Andrew Carnegie would probably be happy because the company is improving the educational lives of some 500,000 students across 2,600 school districts in states such as Florida, Georgia and Kentucky. And as a result, the 10-year-old company has grown 30 percent, year-over-year since 2005.
Andrew Carnegie’s business associate Henry Clay Frick, is also watching over Carnegie Learning in a weird sort of way. The company employs 100 people in the Frick Building, Downtown, and the original door from Henry Clay Frick’s office can be seen in the company’s lobby.
TRON comes to class
In 1982, Walt Disney released a film called “Tron,” in which actors Jeff Bridges and Bruce Boxleitner became inhabitants of a video game and did battle with the evil nemesis Sark, played by David Warner. The film was revolutionary because it incorporated live action with digital computer animation.
Apangea Learning is creating a similar revolution in the classroom, because its math students create computer alter egos of themselves, called “avatars,” as they learn math. While Apangea isn’t making math video games, it is trying to make learning math fun.
The company’s product combines online learning with live teaching by instructors working from Apangea’s offices on Liberty Avenue, Downtown. Students can work with Apangea’s faculty from early in the morning to past midnight.
Each student can access the Web-based lessons and then work through problems with a specially created computer-animated avatar. If a student gets stuck, they can speak with a math teacher using an Internet phone hook-up or through text messages.
If they really have problems picking up a concept, the teacher can send the student to the blackboard. In this case, students can access an interactive white- board, where Apangea’s teachers show students how to solve problems over the Internet rather than in a classroom.
In addition to avatars, Apangea makes learning fun through a special reward program. Students can earn points if they work through problems. They can redeem points for T-shirts or make donations to their favorite charity.
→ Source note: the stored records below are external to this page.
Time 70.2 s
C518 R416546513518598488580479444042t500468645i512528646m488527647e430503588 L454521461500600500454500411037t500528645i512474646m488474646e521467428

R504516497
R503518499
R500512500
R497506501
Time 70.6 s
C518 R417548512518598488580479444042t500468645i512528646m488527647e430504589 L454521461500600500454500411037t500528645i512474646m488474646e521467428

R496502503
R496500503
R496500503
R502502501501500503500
Apangea Learning’s product is based on a five-step problem-solving process, which was developed by the U.S. Air Force. The company has exclusive rights to the Air Force’s intellectual property based on its cognitive research.
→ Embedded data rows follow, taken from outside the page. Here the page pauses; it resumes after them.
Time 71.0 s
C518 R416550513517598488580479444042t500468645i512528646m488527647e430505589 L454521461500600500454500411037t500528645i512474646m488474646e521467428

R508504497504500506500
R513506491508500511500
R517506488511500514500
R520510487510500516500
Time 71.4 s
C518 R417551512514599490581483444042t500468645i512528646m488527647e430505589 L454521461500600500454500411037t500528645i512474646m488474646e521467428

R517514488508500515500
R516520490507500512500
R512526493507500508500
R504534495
The company’s biggest contract to date is providing its product and services to all of the schools in the state of Idaho.
Teach your children well
The growth of Carnegie Learning and Apangea Learning speaks to the effectiveness of their product offerings, but somehow I wonder what all this will mean to education.
Clearly, one can see educational improvement, in that both companies can spot learning problems and respond to them instantly. Maybe some kids won’t get pigeon-holed as “not a math person.”
Bear in mind that I went to school when dinosaurs ruled the earth. We weren’t making goo-goo eyes to a cell phone in hopes that a text message soon would appear.
And I remember the teachers who really had an impact on me. One was Father Leo. He scared the bejesus out of me every time I went to the blackboard, because I wasn’t much of a mathlete. After class, he would spend hours working problem after problem with me, trying to drill algebra into my brain until I finally got it. What I didn’t know then, but know now is this: Father Leo really cared and wanted me to learn algebra.
A few years ago, my classmates from St. Mark’s High School in Erie sat around at a picnic, drank beer and wondered what became of the old prince of the polynomial. We laughed until we cried.
Thirty years from now, the students of today will probably have all developed adult-onset diabetes and heart disease because they never went outside to play. But I wonder whether they’ll look back fondly and say, “Remember that old Toshiba satellite? Now there was a teacher.”